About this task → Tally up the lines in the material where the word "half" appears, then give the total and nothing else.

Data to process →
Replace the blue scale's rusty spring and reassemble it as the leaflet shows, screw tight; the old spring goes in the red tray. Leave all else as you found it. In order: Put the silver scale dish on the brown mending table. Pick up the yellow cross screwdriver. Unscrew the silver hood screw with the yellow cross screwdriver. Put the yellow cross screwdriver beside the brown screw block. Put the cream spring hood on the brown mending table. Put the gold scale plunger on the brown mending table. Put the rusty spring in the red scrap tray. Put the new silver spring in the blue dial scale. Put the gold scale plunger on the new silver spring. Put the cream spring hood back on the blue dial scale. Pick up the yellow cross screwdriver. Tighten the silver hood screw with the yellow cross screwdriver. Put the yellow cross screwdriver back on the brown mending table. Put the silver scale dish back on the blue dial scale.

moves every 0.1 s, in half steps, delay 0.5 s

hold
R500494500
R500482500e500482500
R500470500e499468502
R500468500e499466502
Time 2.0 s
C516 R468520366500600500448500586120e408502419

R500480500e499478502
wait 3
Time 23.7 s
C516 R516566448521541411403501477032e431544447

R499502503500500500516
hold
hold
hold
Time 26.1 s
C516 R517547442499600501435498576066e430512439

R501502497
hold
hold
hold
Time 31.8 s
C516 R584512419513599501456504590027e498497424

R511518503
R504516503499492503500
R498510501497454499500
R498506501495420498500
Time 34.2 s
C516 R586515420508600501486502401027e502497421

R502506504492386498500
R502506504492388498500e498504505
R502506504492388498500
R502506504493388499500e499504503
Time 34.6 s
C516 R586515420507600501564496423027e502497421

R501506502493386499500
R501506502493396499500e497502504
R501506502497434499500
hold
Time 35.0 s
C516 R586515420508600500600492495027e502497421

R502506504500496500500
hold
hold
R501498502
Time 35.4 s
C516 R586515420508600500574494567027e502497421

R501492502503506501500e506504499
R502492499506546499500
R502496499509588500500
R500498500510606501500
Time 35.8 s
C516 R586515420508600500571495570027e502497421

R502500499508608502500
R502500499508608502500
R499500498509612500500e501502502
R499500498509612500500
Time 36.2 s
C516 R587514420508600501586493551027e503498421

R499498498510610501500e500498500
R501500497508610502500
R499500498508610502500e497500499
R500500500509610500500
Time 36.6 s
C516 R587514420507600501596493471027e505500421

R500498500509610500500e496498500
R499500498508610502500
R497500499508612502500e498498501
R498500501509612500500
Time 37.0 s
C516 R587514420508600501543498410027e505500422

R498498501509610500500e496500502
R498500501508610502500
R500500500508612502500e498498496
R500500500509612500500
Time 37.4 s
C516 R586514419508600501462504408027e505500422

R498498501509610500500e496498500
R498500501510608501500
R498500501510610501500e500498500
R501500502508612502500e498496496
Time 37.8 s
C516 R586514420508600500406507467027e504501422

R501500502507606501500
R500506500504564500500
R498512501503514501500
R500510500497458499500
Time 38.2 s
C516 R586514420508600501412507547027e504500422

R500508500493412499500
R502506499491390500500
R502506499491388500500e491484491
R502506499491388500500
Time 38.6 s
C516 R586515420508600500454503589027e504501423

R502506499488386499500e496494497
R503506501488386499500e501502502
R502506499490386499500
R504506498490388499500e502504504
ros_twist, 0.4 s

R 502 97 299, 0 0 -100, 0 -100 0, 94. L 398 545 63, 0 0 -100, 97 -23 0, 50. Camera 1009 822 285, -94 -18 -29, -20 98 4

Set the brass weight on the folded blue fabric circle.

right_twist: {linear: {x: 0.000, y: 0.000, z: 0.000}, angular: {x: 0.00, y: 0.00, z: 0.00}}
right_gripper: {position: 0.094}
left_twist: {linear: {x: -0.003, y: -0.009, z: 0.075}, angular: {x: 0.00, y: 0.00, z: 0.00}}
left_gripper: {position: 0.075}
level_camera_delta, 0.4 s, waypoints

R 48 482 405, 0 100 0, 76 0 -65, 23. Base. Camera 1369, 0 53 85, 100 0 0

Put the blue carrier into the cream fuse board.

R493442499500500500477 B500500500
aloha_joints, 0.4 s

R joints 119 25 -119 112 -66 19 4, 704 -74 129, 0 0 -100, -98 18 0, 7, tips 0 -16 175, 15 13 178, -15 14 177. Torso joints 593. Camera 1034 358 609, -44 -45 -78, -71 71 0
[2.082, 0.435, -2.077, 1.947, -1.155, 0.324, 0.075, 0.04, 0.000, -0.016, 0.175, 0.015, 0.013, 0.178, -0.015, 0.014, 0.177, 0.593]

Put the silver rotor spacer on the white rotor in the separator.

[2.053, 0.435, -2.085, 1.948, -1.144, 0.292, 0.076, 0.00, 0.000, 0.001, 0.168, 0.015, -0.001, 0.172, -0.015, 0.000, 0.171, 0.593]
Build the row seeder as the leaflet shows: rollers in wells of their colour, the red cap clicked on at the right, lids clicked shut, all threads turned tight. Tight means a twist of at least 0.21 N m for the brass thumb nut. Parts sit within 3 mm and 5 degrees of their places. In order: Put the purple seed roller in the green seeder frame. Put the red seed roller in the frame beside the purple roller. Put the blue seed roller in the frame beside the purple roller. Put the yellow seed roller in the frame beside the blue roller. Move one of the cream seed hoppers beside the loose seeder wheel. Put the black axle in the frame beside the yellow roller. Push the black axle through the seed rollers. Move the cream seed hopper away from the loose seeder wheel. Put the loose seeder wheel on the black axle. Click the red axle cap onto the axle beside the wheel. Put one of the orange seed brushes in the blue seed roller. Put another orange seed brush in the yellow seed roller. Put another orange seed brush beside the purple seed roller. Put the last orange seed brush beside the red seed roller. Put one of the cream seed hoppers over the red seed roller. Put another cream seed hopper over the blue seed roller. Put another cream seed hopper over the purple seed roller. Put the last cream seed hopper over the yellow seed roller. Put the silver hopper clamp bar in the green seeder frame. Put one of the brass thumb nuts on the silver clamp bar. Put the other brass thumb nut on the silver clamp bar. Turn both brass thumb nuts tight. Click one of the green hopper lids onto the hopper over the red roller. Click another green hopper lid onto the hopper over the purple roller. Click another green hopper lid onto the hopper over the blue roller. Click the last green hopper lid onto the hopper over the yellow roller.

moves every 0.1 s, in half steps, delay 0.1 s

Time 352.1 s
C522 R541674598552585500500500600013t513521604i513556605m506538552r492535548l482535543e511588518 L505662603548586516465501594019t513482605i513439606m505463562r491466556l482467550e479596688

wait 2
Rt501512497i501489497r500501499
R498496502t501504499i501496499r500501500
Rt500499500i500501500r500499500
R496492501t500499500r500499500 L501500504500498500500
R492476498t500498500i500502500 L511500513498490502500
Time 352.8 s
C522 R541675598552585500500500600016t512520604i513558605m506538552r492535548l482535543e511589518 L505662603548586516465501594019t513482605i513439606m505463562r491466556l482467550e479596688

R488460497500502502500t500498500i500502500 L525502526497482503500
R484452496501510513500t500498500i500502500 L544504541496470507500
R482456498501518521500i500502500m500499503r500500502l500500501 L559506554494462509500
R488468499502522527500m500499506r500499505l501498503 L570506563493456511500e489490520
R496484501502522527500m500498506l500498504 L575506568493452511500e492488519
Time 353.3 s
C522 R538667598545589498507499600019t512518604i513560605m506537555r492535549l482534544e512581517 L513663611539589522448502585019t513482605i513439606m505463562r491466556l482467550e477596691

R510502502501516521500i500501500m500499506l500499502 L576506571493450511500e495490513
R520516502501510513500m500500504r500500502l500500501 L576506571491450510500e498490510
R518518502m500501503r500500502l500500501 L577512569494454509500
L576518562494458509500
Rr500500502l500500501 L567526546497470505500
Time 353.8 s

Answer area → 2